Scientists have found a way to create fast on/off switches for quantum systems. The technique uses a laser pulse that superimposes atoms and should be up to a thousand times faster than what was previously possible.
The circuitry for quantum computers was designed by the University of Surrey in Guildford, near London. According to the scientists, the technique works by superimposing a phosphorus atom in a silicon chip. Superposition more or less implies that a particle can be in the ‘on’ and ‘off’ state simultaneously, until it decays. This can be done, for example, by measuring the particle.
At the University of Surrey, researchers discovered that it is possible to superimpose the atoms with very short laser pulses. They then managed to superimpose the atom again within a few trillionths of a second; that happened the moment a second laser pulse hit the atom. With these short pulses it is therefore possible to quickly switch between different states.

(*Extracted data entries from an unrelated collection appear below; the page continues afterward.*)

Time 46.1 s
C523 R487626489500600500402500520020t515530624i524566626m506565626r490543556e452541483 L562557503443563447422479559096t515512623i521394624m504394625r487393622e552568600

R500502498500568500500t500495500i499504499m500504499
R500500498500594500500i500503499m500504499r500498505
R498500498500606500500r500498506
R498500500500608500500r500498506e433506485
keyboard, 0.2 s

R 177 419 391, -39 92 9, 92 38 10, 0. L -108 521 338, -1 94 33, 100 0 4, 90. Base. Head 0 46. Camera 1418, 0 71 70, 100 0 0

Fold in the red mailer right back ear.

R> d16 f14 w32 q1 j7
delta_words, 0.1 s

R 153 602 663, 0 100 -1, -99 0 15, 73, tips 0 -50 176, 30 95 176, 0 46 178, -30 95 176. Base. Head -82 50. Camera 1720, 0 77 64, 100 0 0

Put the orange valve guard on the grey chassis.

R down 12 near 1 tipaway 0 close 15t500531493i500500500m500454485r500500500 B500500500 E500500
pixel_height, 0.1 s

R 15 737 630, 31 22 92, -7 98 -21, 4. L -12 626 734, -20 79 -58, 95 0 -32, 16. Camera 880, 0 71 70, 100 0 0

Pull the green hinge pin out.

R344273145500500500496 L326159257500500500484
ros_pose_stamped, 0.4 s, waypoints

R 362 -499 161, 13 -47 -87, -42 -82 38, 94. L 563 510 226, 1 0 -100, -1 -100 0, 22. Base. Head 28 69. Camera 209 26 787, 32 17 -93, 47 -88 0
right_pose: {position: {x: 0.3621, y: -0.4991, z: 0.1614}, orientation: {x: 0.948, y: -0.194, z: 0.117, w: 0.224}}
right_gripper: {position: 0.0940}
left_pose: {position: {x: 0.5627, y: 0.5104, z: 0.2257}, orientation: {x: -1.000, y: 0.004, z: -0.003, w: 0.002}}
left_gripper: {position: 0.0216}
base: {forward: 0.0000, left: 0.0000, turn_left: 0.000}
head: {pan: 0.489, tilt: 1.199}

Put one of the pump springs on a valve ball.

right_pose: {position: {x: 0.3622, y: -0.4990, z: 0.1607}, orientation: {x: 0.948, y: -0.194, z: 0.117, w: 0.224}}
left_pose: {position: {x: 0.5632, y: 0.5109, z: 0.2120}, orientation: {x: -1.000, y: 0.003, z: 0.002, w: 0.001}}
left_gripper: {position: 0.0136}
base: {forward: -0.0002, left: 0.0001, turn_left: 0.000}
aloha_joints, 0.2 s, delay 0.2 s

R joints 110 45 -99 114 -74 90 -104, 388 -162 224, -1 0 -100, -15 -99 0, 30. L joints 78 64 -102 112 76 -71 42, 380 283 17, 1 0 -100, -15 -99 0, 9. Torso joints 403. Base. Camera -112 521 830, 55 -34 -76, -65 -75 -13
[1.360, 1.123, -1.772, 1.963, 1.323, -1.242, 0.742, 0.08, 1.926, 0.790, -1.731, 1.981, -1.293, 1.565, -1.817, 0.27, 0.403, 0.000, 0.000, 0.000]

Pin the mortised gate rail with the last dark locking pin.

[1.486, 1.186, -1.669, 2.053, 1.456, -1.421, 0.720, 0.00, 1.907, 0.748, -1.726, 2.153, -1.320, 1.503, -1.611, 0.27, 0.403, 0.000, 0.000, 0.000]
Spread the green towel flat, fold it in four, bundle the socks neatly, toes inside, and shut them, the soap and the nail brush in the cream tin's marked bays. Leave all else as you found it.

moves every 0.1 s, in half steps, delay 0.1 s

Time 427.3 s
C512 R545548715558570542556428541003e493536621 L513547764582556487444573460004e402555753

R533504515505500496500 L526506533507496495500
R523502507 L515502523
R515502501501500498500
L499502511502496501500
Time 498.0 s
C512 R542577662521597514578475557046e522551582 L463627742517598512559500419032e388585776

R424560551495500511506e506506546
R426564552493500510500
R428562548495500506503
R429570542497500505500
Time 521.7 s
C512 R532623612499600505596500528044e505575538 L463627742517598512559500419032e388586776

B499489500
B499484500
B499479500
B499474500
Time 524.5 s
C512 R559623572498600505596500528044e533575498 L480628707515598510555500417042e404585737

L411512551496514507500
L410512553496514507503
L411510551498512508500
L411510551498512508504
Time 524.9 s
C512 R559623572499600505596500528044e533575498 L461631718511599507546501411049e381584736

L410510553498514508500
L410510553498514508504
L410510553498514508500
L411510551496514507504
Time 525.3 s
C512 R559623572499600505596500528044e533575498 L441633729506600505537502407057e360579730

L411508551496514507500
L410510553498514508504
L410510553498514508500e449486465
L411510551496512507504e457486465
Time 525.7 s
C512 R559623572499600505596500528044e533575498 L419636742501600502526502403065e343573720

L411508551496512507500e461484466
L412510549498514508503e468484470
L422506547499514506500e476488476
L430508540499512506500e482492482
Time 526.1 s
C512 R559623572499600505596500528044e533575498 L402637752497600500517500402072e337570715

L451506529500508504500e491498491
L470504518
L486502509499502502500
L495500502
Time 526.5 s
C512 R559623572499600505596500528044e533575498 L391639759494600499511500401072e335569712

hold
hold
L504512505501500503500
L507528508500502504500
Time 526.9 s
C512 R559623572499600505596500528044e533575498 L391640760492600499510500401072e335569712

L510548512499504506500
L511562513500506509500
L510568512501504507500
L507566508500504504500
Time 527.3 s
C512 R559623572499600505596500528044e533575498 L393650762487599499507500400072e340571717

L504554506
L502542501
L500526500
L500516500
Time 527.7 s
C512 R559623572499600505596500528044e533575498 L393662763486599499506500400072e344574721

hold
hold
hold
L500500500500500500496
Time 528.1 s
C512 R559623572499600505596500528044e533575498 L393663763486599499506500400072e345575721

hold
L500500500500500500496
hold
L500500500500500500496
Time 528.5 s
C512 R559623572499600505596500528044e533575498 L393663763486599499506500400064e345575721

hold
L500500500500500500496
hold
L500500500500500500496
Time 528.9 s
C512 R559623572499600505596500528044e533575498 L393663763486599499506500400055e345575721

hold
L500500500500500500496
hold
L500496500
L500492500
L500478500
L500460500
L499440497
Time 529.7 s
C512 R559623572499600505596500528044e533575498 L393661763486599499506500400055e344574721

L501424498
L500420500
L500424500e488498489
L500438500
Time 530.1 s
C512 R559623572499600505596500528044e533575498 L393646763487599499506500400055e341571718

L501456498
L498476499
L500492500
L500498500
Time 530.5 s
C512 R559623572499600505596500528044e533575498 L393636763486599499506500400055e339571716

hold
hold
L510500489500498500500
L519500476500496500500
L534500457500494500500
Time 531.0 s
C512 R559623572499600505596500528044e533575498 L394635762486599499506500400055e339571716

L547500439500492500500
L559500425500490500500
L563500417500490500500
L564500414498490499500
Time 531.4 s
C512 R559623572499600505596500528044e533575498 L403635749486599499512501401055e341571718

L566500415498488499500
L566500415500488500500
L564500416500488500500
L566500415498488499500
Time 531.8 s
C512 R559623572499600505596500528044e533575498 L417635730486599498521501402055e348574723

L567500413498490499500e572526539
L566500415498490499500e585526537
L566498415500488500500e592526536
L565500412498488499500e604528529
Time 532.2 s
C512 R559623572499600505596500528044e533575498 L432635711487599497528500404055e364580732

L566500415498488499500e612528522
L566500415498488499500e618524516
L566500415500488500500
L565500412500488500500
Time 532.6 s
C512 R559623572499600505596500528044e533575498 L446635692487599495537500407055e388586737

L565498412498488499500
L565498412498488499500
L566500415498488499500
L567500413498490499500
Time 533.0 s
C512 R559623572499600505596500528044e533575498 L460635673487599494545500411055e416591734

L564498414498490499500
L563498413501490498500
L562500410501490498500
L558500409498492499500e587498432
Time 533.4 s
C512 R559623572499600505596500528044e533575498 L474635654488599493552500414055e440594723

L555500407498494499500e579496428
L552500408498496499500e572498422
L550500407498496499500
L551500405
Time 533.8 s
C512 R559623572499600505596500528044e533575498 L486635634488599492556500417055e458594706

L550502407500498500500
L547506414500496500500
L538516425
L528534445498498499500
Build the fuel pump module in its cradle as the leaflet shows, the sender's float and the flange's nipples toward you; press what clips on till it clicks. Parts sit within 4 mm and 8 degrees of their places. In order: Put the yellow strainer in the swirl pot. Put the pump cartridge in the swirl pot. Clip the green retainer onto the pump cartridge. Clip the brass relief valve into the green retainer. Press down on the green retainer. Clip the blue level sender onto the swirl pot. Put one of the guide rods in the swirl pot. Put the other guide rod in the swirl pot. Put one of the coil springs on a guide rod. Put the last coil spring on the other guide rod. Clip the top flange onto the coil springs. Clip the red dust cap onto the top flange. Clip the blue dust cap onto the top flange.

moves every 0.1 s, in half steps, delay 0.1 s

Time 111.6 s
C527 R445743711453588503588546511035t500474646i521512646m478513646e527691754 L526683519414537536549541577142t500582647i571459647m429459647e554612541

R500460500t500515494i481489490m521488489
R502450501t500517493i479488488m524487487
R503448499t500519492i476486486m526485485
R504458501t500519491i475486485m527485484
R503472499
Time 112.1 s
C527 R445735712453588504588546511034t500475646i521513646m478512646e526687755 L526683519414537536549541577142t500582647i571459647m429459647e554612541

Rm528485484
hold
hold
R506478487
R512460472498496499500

During the experiments it was discovered that the state of superposition is also preserved when electrons ‘float’ around the phosphorus atom. This happens, for example, when power is applied to the system. The stability of superposition is important because it increases the reliability of the quantum information stored in the state of atoms.
The new technology should contribute to the development of quantum computers. The quick switching between ‘on’ and ‘off’ states should help to quickly perform calculations that work with qubits, the quantum variant of conventional bits. In the future, the researchers want to see whether they can scale up their switching method in order to make the building blocks for quantum computers larger.